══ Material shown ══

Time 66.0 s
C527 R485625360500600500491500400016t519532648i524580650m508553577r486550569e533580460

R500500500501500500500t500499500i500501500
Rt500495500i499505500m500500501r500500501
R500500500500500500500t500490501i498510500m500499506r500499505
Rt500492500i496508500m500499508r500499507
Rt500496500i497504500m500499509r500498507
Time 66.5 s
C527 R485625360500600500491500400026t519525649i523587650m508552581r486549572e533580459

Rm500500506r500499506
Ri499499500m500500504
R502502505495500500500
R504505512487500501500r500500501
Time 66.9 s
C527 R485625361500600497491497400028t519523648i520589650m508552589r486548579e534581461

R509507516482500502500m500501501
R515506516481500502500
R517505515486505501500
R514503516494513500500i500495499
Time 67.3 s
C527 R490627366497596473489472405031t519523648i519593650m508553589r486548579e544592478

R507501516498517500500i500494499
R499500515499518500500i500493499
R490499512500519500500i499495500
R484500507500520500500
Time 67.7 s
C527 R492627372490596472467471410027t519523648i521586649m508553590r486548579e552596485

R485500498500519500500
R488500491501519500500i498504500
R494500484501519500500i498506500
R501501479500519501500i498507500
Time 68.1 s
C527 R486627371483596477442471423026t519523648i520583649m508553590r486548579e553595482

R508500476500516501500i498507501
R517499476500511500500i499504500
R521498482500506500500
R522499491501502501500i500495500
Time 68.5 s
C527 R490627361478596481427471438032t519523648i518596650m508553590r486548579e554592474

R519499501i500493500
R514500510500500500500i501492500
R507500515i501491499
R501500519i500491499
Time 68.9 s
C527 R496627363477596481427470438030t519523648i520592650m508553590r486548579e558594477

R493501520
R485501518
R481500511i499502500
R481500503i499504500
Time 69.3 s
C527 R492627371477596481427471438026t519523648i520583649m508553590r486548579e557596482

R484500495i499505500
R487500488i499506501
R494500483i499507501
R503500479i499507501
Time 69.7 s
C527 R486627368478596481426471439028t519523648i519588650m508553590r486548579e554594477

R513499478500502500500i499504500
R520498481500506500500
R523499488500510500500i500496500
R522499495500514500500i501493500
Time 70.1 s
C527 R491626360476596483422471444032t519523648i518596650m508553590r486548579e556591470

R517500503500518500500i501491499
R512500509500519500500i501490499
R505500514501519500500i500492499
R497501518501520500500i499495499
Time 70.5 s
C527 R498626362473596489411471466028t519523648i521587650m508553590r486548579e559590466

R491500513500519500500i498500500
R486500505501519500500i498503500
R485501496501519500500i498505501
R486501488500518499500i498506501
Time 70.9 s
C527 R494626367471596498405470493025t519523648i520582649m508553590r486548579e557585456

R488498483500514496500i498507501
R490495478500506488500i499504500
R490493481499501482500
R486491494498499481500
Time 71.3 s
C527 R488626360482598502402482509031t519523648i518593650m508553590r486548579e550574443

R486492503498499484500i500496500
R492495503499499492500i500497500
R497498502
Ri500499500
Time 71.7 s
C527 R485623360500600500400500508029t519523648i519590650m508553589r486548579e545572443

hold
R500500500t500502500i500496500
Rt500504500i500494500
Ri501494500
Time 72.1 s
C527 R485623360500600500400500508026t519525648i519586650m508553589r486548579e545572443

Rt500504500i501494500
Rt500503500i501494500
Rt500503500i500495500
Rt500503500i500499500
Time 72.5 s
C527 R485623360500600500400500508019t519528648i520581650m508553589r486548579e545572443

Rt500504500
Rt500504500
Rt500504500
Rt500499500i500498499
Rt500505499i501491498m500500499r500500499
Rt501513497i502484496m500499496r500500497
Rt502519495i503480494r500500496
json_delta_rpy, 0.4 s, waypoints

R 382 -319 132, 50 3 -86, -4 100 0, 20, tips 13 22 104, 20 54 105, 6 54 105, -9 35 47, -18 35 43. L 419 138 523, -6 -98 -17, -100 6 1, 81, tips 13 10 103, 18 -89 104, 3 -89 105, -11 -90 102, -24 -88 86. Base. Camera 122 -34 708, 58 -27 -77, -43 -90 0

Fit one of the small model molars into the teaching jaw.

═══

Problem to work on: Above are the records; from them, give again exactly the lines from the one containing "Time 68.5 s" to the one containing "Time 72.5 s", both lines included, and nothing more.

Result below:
Time 68.5 s
C527 R490627361478596481427471438032t519523648i518596650m508553590r486548579e554592474

R519499501i500493500
R514500510500500500500i501492500
R507500515i501491499
R501500519i500491499
Time 68.9 s
C527 R496627363477596481427470438030t519523648i520592650m508553590r486548579e558594477

R493501520
R485501518
R481500511i499502500
R481500503i499504500
Time 69.3 s
C527 R492627371477596481427471438026t519523648i520583649m508553590r486548579e557596482

R484500495i499505500
R487500488i499506501
R494500483i499507501
R503500479i499507501
Time 69.7 s
C527 R486627368478596481426471439028t519523648i519588650m508553590r486548579e554594477

R513499478500502500500i499504500
R520498481500506500500
R523499488500510500500i500496500
R522499495500514500500i501493500
Time 70.1 s
C527 R491626360476596483422471444032t519523648i518596650m508553590r486548579e556591470

R517500503500518500500i501491499
R512500509500519500500i501490499
R505500514501519500500i500492499
R497501518501520500500i499495499
Time 70.5 s
C527 R498626362473596489411471466028t519523648i521587650m508553590r486548579e559590466

R491500513500519500500i498500500
R486500505501519500500i498503500
R485501496501519500500i498505501
R486501488500518499500i498506501
Time 70.9 s
C527 R494626367471596498405470493025t519523648i520582649m508553590r486548579e557585456

R488498483500514496500i498507501
R490495478500506488500i499504500
R490493481499501482500
R486491494498499481500
Time 71.3 s
C527 R488626360482598502402482509031t519523648i518593650m508553590r486548579e550574443

R486492503498499484500i500496500
R492495503499499492500i500497500
R497498502
Ri500499500
Time 71.7 s
C527 R485623360500600500400500508029t519523648i519590650m508553589r486548579e545572443

hold
R500500500t500502500i500496500
Rt500504500i500494500
Ri501494500
Time 72.1 s
C527 R485623360500600500400500508026t519525648i519586650m508553589r486548579e545572443

Rt500504500i501494500
Rt500503500i501494500
Rt500503500i500495500
Rt500503500i500499500
Time 72.5 s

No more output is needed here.